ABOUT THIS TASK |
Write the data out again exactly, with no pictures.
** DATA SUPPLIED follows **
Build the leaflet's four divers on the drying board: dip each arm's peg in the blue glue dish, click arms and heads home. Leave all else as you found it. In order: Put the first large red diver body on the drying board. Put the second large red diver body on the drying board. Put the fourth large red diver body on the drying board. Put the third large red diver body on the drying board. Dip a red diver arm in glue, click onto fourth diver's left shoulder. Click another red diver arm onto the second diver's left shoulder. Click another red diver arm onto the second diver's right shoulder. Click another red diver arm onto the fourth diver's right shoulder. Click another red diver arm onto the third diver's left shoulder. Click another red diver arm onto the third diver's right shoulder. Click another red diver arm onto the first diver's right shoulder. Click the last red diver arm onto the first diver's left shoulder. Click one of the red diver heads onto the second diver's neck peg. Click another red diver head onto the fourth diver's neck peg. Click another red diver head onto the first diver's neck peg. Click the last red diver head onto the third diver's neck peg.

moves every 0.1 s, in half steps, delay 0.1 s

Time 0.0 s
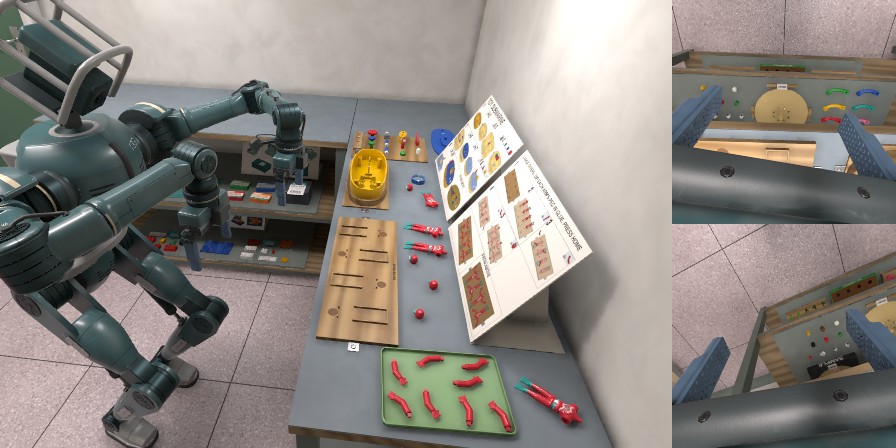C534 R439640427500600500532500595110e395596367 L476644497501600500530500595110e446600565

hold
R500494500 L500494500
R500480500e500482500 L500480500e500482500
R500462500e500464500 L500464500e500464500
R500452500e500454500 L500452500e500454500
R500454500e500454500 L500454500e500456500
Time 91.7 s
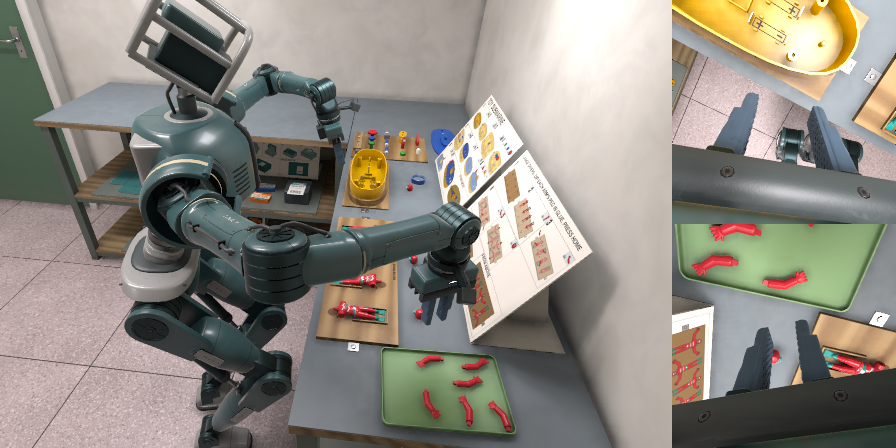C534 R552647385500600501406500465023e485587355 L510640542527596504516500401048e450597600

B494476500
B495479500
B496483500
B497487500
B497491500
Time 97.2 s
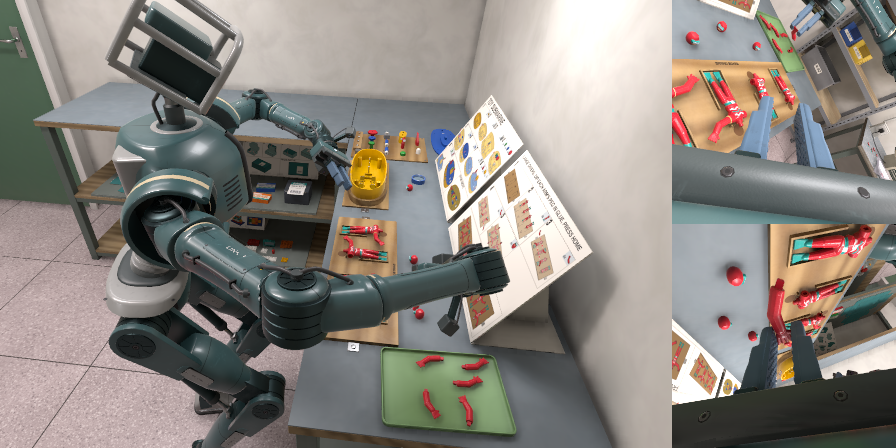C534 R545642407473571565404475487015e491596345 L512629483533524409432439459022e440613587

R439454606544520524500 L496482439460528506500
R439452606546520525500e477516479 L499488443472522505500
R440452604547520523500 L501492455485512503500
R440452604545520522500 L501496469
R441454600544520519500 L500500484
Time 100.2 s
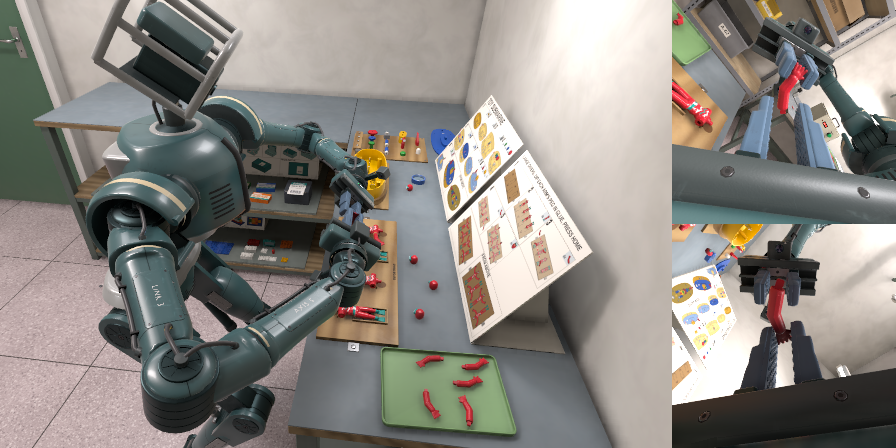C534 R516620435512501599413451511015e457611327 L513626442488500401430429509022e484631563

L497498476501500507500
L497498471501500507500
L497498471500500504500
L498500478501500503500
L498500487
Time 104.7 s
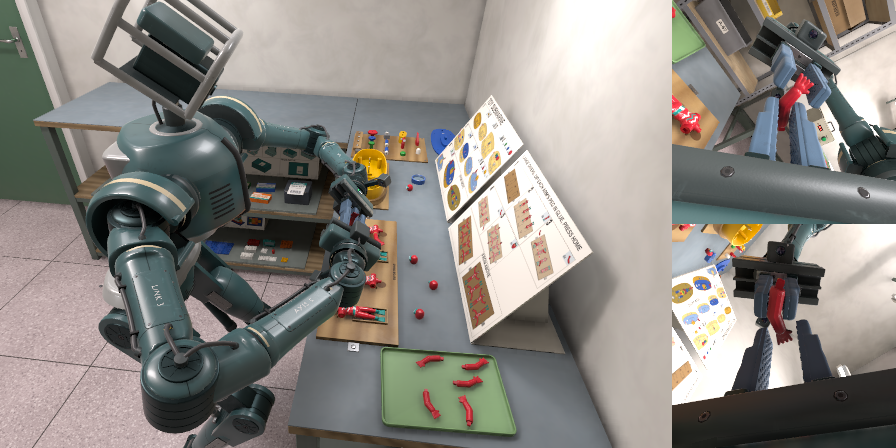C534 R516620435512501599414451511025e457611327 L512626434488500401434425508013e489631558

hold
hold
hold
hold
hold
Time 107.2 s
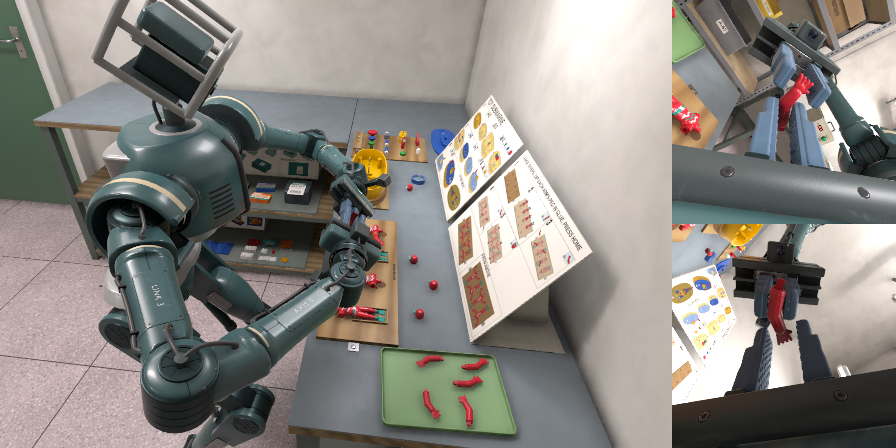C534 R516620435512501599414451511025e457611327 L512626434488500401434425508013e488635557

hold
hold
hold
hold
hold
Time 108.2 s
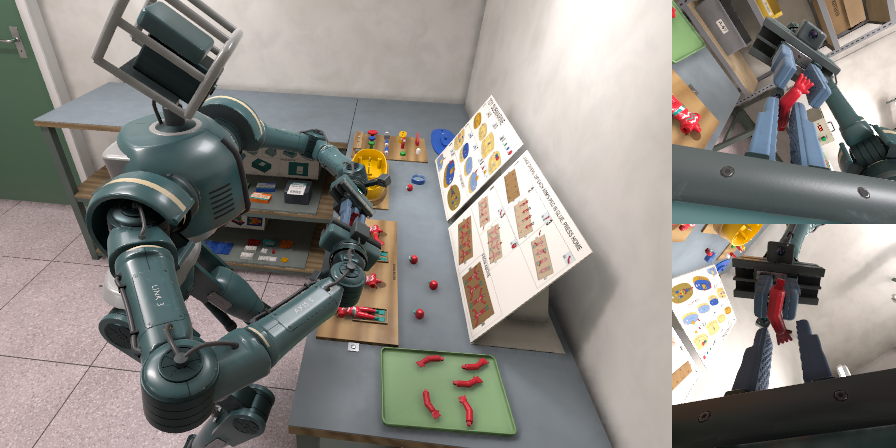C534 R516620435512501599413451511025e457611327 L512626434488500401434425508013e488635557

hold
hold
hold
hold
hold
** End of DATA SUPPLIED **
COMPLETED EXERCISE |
Build the leaflet's four divers on the drying board: dip each arm's peg in the blue glue dish, click arms and heads home. Leave all else as you found it. In order: Put the first large red diver body on the drying board. Put the second large red diver body on the drying board. Put the fourth large red diver body on the drying board. Put the third large red diver body on the drying board. Dip a red diver arm in glue, click onto fourth diver's left shoulder. Click another red diver arm onto the second diver's left shoulder. Click another red diver arm onto the second diver's right shoulder. Click another red diver arm onto the fourth diver's right shoulder. Click another red diver arm onto the third diver's left shoulder. Click another red diver arm onto the third diver's right shoulder. Click another red diver arm onto the first diver's right shoulder. Click the last red diver arm onto the first diver's left shoulder. Click one of the red diver heads onto the second diver's neck peg. Click another red diver head onto the fourth diver's neck peg. Click another red diver head onto the first diver's neck peg. Click the last red diver head onto the third diver's neck peg.

moves every 0.1 s, in half steps, delay 0.1 s

Time 0.0 s
C534 R439640427500600500532500595110e395596367 L476644497501600500530500595110e446600565

hold
R500494500 L500494500
R500480500e500482500 L500480500e500482500
R500462500e500464500 L500464500e500464500
R500452500e500454500 L500452500e500454500
R500454500e500454500 L500454500e500456500
Time 91.7 s
C534 R552647385500600501406500465023e485587355 L510640542527596504516500401048e450597600

B494476500
B495479500
B496483500
B497487500
B497491500
Time 97.2 s
C534 R545642407473571565404475487015e491596345 L512629483533524409432439459022e440613587

R439454606544520524500 L496482439460528506500
R439452606546520525500e477516479 L499488443472522505500
R440452604547520523500 L501492455485512503500
R440452604545520522500 L501496469
R441454600544520519500 L500500484
Time 100.2 s
C534 R516620435512501599413451511015e457611327 L513626442488500401430429509022e484631563

L497498476501500507500
L497498471501500507500
L497498471500500504500
L498500478501500503500
L498500487
Time 104.7 s
C534 R516620435512501599414451511025e457611327 L512626434488500401434425508013e489631558

hold
hold
hold
hold
hold
Time 107.2 s
C534 R516620435512501599414451511025e457611327 L512626434488500401434425508013e488635557

hold
hold
hold
hold
hold
Time 108.2 s
C534 R516620435512501599413451511025e457611327 L512626434488500401434425508013e488635557

hold
hold
hold
hold
hold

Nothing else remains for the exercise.